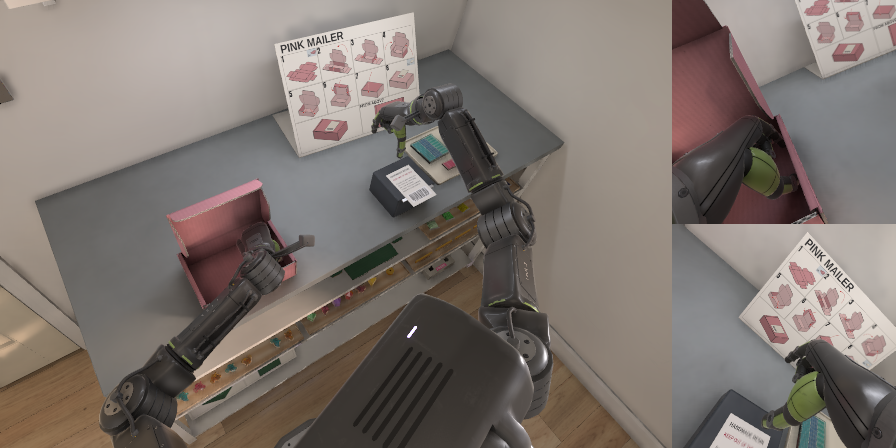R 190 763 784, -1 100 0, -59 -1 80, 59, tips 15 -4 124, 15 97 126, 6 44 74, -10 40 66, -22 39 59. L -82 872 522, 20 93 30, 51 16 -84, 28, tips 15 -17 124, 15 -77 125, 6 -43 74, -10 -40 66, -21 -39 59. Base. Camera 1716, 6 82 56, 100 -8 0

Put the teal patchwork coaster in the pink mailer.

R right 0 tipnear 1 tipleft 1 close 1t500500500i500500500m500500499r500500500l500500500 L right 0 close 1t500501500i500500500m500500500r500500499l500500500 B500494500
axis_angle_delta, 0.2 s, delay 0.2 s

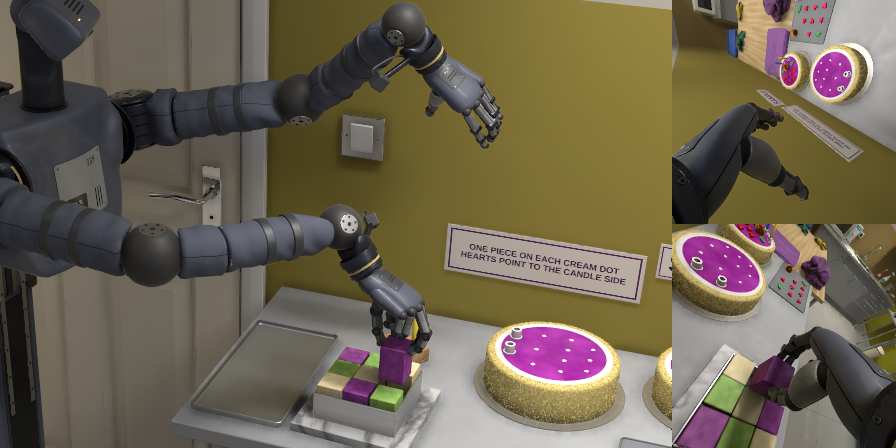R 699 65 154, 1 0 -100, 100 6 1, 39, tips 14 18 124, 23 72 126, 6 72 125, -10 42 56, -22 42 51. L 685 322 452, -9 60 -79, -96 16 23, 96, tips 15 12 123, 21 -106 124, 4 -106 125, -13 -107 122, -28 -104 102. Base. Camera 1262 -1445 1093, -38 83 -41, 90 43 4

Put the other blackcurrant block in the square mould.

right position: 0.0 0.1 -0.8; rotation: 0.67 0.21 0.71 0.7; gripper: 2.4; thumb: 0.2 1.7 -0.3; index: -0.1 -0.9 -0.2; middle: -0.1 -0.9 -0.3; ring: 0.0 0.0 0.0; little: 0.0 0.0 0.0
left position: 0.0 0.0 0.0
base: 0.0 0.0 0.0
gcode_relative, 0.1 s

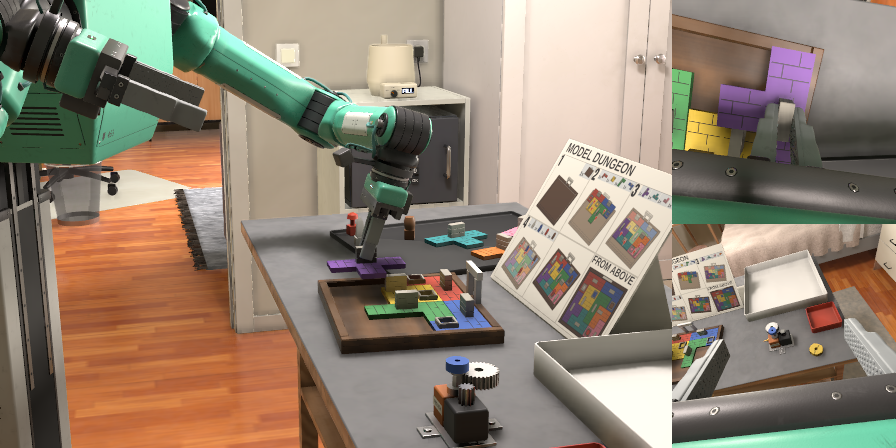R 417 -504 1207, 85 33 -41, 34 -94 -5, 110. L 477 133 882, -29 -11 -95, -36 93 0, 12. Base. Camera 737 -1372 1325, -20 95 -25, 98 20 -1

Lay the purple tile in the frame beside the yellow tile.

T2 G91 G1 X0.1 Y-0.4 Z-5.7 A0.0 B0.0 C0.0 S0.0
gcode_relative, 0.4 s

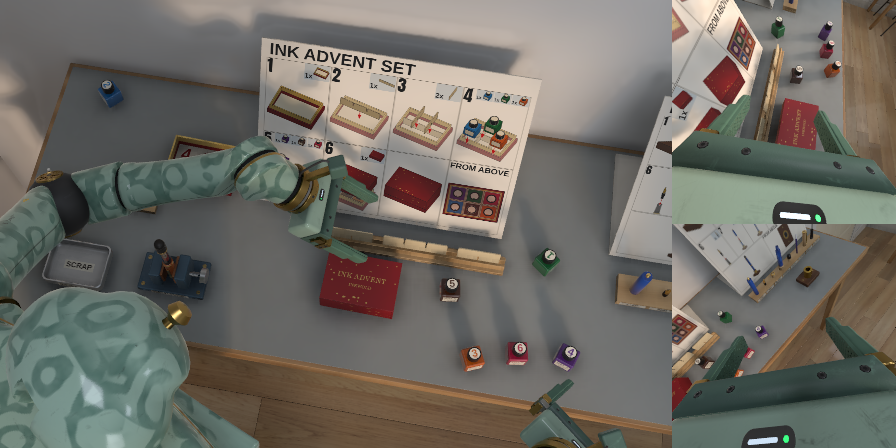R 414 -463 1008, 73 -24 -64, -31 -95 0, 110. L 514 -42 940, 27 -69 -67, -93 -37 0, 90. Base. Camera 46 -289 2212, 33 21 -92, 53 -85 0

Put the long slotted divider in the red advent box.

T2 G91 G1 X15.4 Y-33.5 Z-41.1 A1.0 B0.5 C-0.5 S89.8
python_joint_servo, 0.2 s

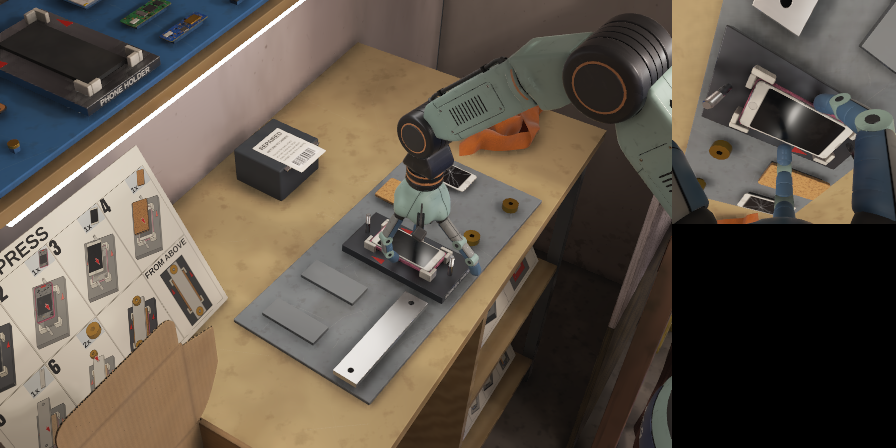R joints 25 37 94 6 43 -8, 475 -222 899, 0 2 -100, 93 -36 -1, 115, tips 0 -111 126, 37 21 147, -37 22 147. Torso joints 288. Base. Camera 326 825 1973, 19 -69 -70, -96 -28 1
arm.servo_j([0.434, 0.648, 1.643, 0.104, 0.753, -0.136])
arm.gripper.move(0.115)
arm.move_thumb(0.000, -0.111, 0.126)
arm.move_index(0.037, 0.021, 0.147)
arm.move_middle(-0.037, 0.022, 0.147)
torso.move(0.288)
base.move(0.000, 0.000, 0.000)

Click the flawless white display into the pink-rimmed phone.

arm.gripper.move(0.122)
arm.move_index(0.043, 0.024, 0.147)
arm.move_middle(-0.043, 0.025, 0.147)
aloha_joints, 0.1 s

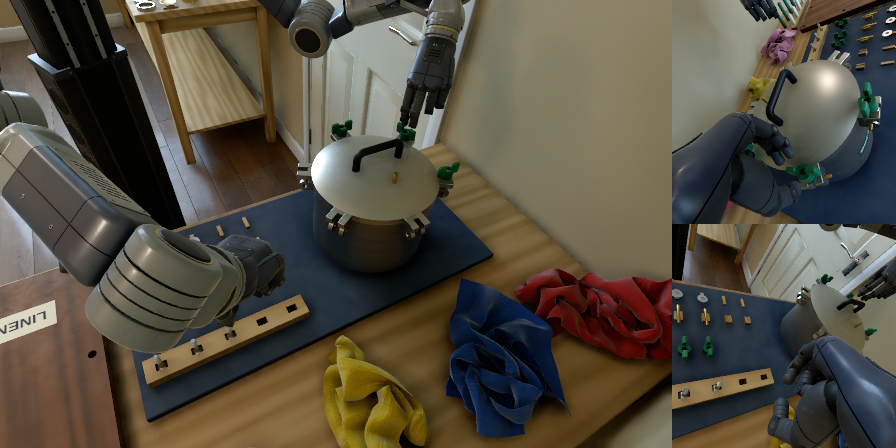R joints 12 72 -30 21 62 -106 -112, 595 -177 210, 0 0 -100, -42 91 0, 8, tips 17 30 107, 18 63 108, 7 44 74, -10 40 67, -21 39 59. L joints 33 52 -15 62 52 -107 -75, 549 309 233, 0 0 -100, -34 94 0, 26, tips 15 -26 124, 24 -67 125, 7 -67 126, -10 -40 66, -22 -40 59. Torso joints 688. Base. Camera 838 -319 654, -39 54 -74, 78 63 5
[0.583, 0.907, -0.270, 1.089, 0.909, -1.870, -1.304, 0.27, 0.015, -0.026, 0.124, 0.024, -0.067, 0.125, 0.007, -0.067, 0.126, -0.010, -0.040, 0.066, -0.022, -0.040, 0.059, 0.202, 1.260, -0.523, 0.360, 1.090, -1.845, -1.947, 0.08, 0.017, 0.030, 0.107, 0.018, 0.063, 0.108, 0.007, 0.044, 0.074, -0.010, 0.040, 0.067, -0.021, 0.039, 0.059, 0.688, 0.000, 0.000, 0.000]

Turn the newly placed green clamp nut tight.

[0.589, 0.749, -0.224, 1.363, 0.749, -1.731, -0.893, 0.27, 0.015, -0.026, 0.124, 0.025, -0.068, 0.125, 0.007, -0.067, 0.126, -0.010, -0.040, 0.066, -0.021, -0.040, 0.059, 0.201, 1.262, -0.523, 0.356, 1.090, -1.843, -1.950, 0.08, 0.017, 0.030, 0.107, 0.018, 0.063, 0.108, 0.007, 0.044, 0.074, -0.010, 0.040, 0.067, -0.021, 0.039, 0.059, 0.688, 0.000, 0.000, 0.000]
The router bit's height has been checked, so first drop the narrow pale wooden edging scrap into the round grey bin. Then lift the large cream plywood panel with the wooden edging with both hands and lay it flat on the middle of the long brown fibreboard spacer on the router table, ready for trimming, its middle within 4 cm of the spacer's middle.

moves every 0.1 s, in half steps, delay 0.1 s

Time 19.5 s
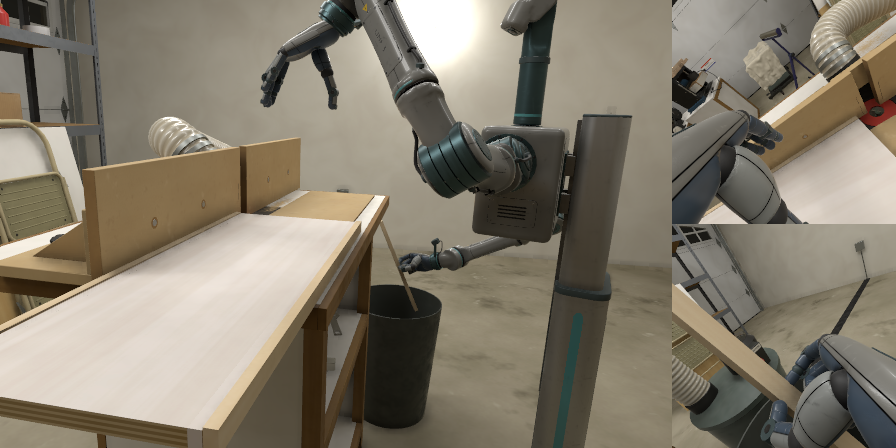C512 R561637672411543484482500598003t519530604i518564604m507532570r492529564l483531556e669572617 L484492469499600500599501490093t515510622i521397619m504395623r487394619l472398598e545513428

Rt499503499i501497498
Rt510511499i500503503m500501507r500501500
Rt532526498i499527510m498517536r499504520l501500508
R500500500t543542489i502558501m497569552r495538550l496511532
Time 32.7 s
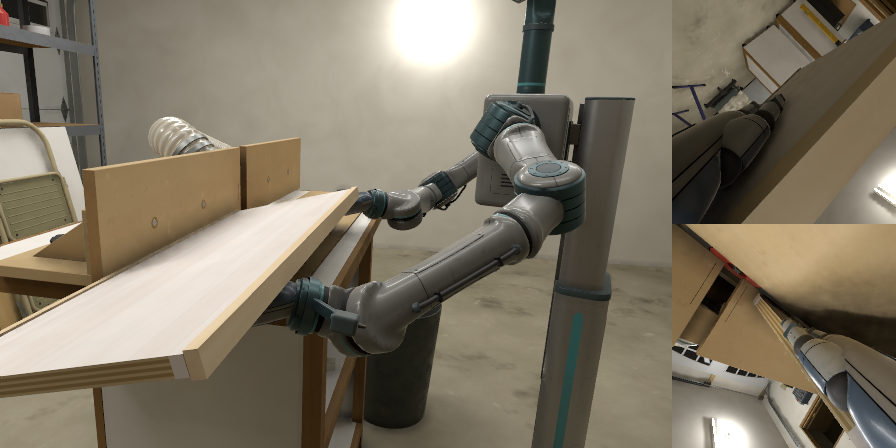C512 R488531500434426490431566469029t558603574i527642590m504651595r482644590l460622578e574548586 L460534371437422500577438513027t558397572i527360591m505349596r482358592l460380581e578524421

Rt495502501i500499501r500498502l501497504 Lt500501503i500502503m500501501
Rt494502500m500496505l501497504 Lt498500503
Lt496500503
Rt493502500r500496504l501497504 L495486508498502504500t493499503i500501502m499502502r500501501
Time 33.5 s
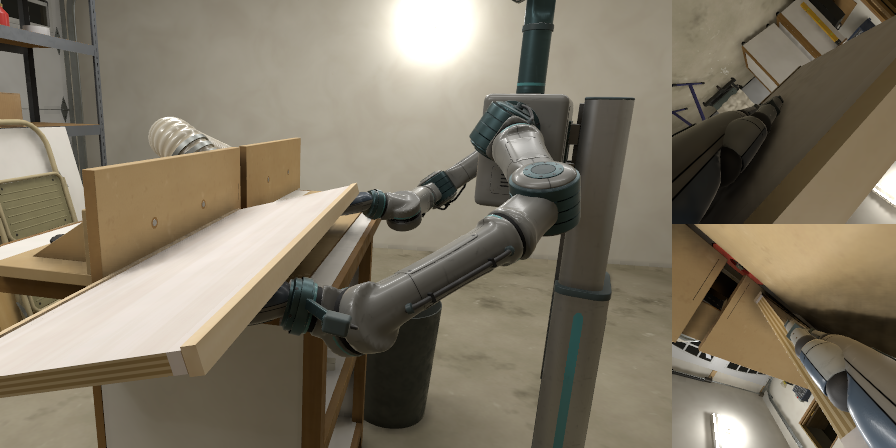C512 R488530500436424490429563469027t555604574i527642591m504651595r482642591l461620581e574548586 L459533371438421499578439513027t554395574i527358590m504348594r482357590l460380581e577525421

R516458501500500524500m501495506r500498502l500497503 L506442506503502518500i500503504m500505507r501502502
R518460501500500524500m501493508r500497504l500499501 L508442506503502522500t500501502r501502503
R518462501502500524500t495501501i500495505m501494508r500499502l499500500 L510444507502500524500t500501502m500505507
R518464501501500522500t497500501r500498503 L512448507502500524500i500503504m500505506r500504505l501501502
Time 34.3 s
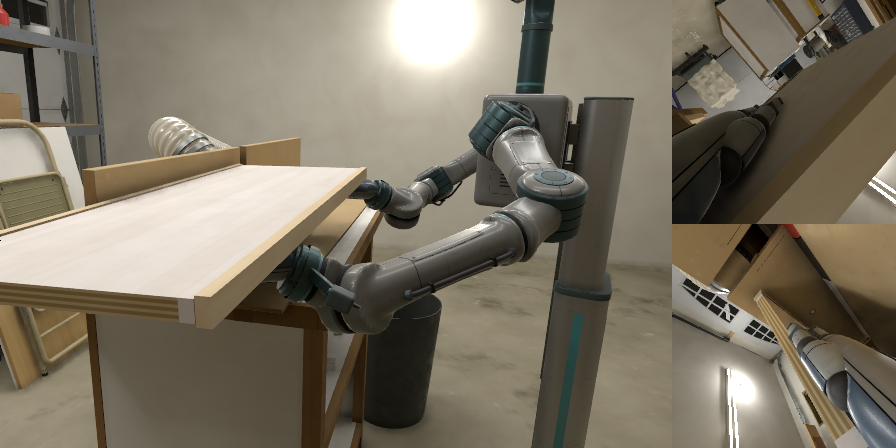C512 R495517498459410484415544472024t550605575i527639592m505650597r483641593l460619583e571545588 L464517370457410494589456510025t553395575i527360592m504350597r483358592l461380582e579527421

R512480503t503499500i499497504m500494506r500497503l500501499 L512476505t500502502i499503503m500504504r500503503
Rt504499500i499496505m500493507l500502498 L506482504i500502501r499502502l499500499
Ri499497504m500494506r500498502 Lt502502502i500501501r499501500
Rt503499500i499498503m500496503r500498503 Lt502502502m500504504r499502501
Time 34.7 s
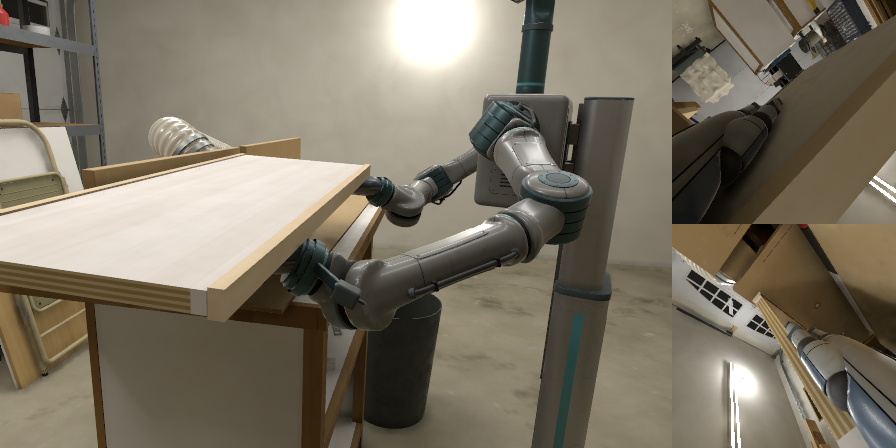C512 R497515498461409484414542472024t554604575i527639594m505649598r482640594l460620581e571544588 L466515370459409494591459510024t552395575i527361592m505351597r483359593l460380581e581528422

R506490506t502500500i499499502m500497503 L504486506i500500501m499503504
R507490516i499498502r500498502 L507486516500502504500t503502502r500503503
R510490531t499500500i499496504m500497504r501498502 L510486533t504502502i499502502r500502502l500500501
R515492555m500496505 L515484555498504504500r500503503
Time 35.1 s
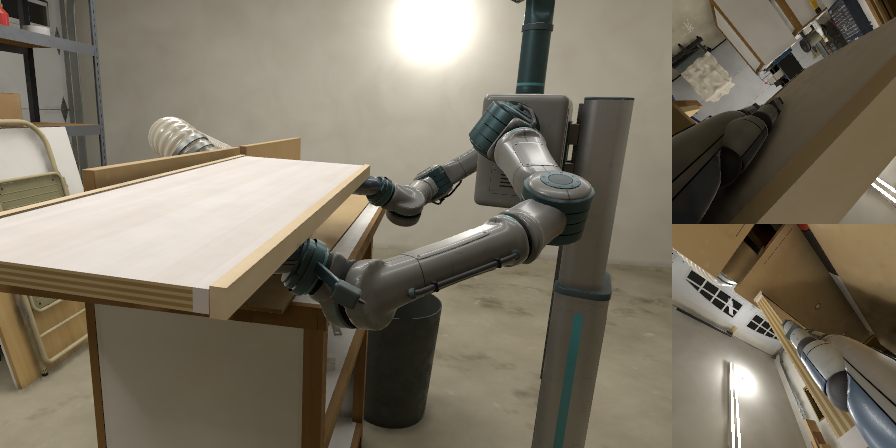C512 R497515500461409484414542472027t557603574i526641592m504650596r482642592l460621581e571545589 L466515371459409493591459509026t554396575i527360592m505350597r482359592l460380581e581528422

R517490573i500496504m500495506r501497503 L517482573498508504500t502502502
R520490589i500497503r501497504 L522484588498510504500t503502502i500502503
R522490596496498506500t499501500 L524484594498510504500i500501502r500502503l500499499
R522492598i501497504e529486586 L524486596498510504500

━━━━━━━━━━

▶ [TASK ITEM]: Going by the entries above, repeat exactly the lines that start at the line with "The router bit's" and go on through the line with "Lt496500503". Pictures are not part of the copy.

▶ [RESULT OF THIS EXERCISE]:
The router bit's height has been checked, so first drop the narrow pale wooden edging scrap into the round grey bin. Then lift the large cream plywood panel with the wooden edging with both hands and lay it flat on the middle of the long brown fibreboard spacer on the router table, ready for trimming, its middle within 4 cm of the spacer's middle.

moves every 0.1 s, in half steps, delay 0.1 s

Time 19.5 s
C512 R561637672411543484482500598003t519530604i518564604m507532570r492529564l483531556e669572617 L484492469499600500599501490093t515510622i521397619m504395623r487394619l472398598e545513428

Rt499503499i501497498
Rt510511499i500503503m500501507r500501500
Rt532526498i499527510m498517536r499504520l501500508
R500500500t543542489i502558501m497569552r495538550l496511532
Time 32.7 s
C512 R488531500434426490431566469029t558603574i527642590m504651595r482644590l460622578e574548586 L460534371437422500577438513027t558397572i527360591m505349596r482358592l460380581e578524421

Rt495502501i500499501r500498502l501497504 Lt500501503i500502503m500501501
Rt494502500m500496505l501497504 Lt498500503
Lt496500503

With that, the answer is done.